Developing Advanced MRI Methods to Better Understand the Brain

Molly Bright, DPhil, is an assistant professor of Physical Therapy and Human Movement Sciences and of Biomedical Engineering in the McCormick School of Engineering. Her research focuses on developing functional MRI (fMRI) techniques to assess the function and interaction of neural activity and vascular physiology throughout the central nervous system, with an emphasis on translating these approaches directly to patients with movement impairments. 

What are your research interests? 

I develop fMRI methods to understand the human brain, with a special focus on people with movement impairments. I am particularly interested in capturing neural activity throughout the entire central nervous system – lots of studies only capture cortical information, but this is only one part of the larger story when thinking about human movement. My lab works hard to get high-quality data in the brainstem, cerebellum and even spinal cord to really achieve a “systems” view of motor control. I also want to push these methods to get trustworthy information in individual patients, rather than relying on averaging our data across larger populations. Our research studies focus on “precision” imaging, changing how we acquire and process fMRI data to map brain function of a single subject. Finally, fMRI is fundamentally a vascular imaging method, where we can infer neural activity. I try to capitalize on this “dual nature” and characterize both neural and vascular function. This is particularly important in pathologies where both systems are impacted, like in stroke. 

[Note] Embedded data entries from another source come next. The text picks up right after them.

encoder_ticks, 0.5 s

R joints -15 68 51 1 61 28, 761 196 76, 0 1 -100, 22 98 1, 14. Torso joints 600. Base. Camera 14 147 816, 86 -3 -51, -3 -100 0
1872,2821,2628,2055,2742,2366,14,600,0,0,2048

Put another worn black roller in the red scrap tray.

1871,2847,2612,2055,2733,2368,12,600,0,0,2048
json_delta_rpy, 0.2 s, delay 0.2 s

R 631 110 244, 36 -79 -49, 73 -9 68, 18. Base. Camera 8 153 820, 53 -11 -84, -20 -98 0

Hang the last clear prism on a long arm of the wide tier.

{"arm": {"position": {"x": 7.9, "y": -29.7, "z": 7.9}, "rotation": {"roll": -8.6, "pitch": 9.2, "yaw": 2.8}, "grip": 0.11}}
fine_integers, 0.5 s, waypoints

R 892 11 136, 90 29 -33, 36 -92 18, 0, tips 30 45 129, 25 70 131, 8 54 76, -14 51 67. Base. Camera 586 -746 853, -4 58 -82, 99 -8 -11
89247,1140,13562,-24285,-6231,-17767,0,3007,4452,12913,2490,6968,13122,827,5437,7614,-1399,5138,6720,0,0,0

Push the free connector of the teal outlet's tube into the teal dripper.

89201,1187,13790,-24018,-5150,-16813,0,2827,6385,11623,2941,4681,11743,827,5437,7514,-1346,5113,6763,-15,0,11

What is the ultimate goal of your research? 

I want fMRI to be useful. It is a technique with a lot of potential and a lot of use in research studies, but it has yet to fully translate and make meaningful clinical impact. I want to help get us over that hurdle and make fMRI a reliable tool that can contribute to clinical decision-making. For example, I want fMRI to guide the optimization and even personalization of rehabilitative treatments. 

How did you become interested in this area of research?  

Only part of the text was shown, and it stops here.